‘Serial’s Adnan Syed Scores Appeals Victory

     (CN) – A Maryland appeals court dealt Adnan Syed, the subject of the hit podcast “Serial,” a significant victory Monday afternoon ruling the convicted murderer’s case should be remanded to the Baltimore City Circuit Court for further proceedings.
     Syed, who was convicted of murdering his former girlfriend Hae Min Lee in 1999, is seeking a new trial, and today’s ruling revolves around his argument that his lawyer, Christina Gutierrez, failed to present the testimony of Asia McClain, who has claimed for years that she saw the then-teen in a school library at the same time that he is alleged to have committed the murder.
     Syed was 19 when his high school classmate and former girlfriend, Hae Min Lee, was strangled to death in January 1999. After two trials — the first ending in a mistrial — he was convicted and is currently serving a life sentence in a Maryland state prison.
     The Maryland Court of Special Appeals remanded the case so that the circuit court can consider a new affidavit submitted by McClain.
     McClain was a classmate of the victim and the man convicted of her murder. She claims Syed was with her in Woodlawn Public Library at the time the murder is believed to have occurred. Prosecutors said during the trial that McClain recanted that story, but she recently said that wasn’t the case and has said she will testify, if needed, during Syed’s appeal.
     Syed’s previous attempt to receive post-conviction relief was denied by the very same Baltimore City Court that once again has his fate in its hands.
     “We believe that a stay of this appeal and a limited remand to the circuit is in the interest of justice,” said the ruling by Chief Judge Peter Krauser, announcing the decision to remand the case.
     The appeals court’s action doesn’t guarantee Syed will get a new trial, but it opens a door that has to date been closed to the convicted man.
     “The purpose of the stay and the remand is to provide Syed with the opportunity to file with the circuit court a request … to re-open the previously concluded post-conviction proceeding in light of Ms. McClain’s January 13, 2015, affidavit, which has not heretofore been reviewed or considered by the circuit court,” Krauser wrote.
     “Moreover, because the affidavit was not presented to the circuit court during Syed’s post-conviction proceedings, as it did not then exist, it is not a part of the record and, therefore, this Court may not properly consider it in addressing the merits of this appeal,” he continued. “This remand, among other things, will afford the parties the opportunity to supplement the record with relevant documents and even testimony pertinent to the issues raised by this appeal.”
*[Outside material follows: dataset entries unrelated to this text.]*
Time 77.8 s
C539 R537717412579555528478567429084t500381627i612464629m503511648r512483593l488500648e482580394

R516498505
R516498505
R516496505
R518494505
     If the circuit court does grant his request and begins hearing new evidence, that evidence would ultimately go back to the Court of Special Appeals for review.
     As recounted in “Serial,” Syed was convicted without any eyewitnesses or physical evidence tying him to the murder. The prosecution’s case rested primarily on the testimony of another classmate, Jay Wilds, who claimed he helped Syed dispose of Lee’s body, which was found in a shallow grave in a Baltimore park a month after her murder.